Fenomenologi Existensial
• Alih-alih menganggap fenomenologi sebagai filsafat pertama atau
bidang dasar, Heidegger mengambilnya sebagai suatu ontologi
metafisik: “ada merupakan satu-satunya tema yang tepat dari
filsafat ... ini berarti bahwa filsafat bukanlah sains mengenai
pengada-pengada tetapi mengenai ada”. Tetapi
mencampuradukkan fenomenologi dan ontologi jelas merupakan
kesalahan. Fenomena bukanlah dasar atau Alas dari Ada. Tampilan
mereka juga bukan, karena, sebagaimana Heidegger berargumen
di dalam Being and Time, sebuah tampilan adalah “yang
memperlihatkan dirinya sendiri dalam dirinya sendiri”.
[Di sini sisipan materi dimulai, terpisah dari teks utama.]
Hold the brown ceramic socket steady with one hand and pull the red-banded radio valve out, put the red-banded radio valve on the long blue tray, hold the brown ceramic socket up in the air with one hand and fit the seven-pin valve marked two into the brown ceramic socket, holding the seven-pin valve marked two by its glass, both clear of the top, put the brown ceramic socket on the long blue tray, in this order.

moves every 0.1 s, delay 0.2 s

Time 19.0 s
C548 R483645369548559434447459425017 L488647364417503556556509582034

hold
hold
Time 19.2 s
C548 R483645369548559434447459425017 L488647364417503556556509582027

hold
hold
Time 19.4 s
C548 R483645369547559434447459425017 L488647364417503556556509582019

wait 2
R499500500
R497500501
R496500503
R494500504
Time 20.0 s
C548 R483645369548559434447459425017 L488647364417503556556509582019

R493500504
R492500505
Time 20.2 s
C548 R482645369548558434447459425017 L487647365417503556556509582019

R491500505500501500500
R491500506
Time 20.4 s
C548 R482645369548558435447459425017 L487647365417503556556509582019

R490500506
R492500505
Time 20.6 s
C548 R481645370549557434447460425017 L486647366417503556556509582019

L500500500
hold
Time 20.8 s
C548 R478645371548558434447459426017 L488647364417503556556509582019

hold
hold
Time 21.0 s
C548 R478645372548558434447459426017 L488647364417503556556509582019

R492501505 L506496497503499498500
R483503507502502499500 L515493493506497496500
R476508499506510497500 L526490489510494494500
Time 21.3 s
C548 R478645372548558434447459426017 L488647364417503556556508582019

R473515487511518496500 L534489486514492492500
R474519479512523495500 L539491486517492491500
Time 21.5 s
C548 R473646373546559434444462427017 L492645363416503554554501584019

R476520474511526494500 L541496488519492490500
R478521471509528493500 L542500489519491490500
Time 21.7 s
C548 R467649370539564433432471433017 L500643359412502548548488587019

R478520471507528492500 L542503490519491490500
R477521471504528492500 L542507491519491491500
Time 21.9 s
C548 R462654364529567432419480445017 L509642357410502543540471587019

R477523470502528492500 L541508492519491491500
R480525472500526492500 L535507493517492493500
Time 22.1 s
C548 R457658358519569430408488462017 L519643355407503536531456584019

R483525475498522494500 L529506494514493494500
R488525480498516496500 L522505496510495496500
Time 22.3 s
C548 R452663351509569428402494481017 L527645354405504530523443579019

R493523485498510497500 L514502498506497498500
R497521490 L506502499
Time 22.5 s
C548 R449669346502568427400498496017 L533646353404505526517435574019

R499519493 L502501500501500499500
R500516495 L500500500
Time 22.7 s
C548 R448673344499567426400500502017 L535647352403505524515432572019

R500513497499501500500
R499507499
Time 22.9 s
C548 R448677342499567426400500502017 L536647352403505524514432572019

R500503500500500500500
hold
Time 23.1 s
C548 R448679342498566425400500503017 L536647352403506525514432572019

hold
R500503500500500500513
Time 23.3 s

• Sementara bagi Husserl, di dalam epoche, ada nampak hanya


sebagai korelasi kesadaran, bagi Heidegger ada merupakan titik
awal. Sementara bagi Husserl kita harus mengabstraksikan semua
ketentuan-ketentuan konkret dari ego empiris kita, agar mampu
kembali ke bidang kesadaran murni, Heidegger mengklaim bahwa
“kemunkginan-kemungkinan dan nasib dari filsafat terikat bersama
dengan eksistensi manusia, jadi dengan temporalitas dan
historisitas”.
Fenomenologi Existensial
• Namun, ada ontologis dan ada eksistensial merupakan kategori yang
berbeda, sehingga penggabungan kedua kategori ini, menurut
pandangan Husserl, merupakan akar dari kesalahan Heidegger.
Husserl menuduh Heidegger dengan mengangkat pertanyaan
mengenai ontologi tetapi gagal menjawabnya, tetapi justru mengubah
topiknya ke Dasein, satu-satunya pengada yang terkait dengan isu
Pengada. Itu bukan ontologi maupun fenomenologi, menurut Husserl,
tetapi hanyalah ontologi abstrak. Untuk memperjelasnya, mungkin,
dengan anthropologi abstrak, sebagaimana seorang non-
eksistensialis yang menyelidiki essensi, Husserl menolak
eksistensialisme yang imbpisit di dalam pembedaan Heidegger
antara pengada (sein) sebagai benda-benda dalam kenyataan dan
Pengada (Da-sein) sebagai pertemuan dengan ada, sebagaimana
ketika ada menjadi hadir bagi kita, yaitu, menjadi terungkap.[18]

• Kaum fenomenolog eksistensial termasuk: Martin Heidegger (1889-


1976), Hannah Arendt (1906-1975), Emmanuel Levinas (1906-1995),
Gabriel Marcel (1889-1973), Jean Paul Sartre (1905-1980), Paul
Ricoeur (1913-2005) dan Maurice Merleau-Ponty (1908-1961).